On Tue, Aug 2, 2016 at 3:18 PM, Thomas Caputi <[email protected]> wrote:

> I sent these questions to Matt Ahrens, but it occurred to me later
> that this might be a better place to ask.


Guess I'll copy my response here then.

1) What does the ddt_phys_type_t enum represent and what do the values
> mean? Specifically, what is the difference between DDT_PHYS_DITTO and
> the others?
>

In the value of the DDE (ddt_phys_t), it can have up to 4 BP's, one for
each number of DVA's (single, double triple), plus one additional BP for
the extra "dedup ditto" copy.  The zpool manpage describes this:

       dedupditto=number
           Threshold for the number of block ditto copies. If the reference
           count for a deduplicated block increases above this number, a new
           ditto copy of this block is automatically stored. The default
           setting is 0 which causes no ditto copies to be created for
           deduplicated blocks. The miniumum legal nonzero setting is 100.


>
> 2) What does the ddt_class_t enum represent and what do the values
> mean? Why do we keep different dedup objects on disk and in-core for
> each class in this enum?
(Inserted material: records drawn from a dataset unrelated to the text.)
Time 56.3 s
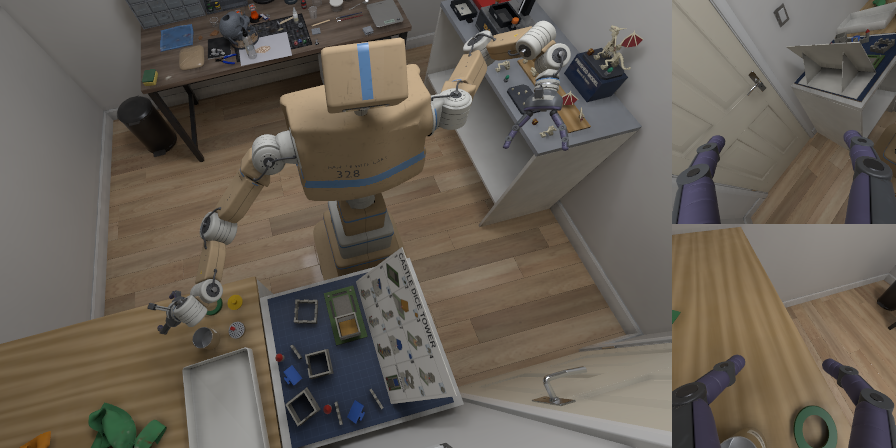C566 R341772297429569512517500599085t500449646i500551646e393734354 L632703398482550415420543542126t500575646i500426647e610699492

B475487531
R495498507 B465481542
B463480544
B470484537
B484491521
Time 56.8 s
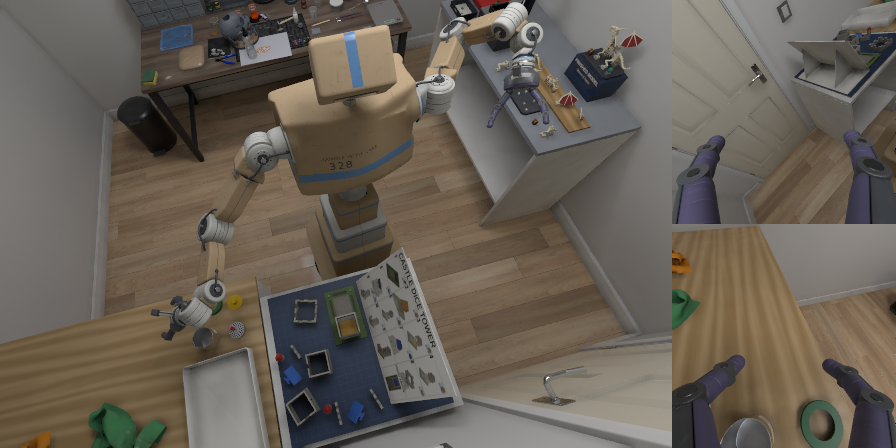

This seems related to question 1.
>

The DDE's are separated out into 3 different "classes" each of which is
stored in its own ZAP object.  The reason for this is probably some alleged
performance benefit which was never well-measured.  The classes are:

DITTO - DDE's that have a "dedup ditto" copy, i.e. their refcount is > the
dedupditto property

DUPLICATE - DDE's that have refcount > 1 but < dedupditto

UNIQUE - DDE's with refcount == 1


>
> 3) It looks to me that each ddt_phys_t can support up to
> SPA_DVAS_PER_BP (3) DVAs and each ddt_entry_t can support up to
> DDT_PHYS_TYPES (4). Does that mean that the dedup table can store up
> to 12 copies of each dedup'd block? That seems a bit excessive.
>

Theoretically, yes, but that doesn't happen in practice.  Practically it
could be 1+2+3+1=7 (SINGLE + DOUBLE + TRIPLE + DITTO) DVAs.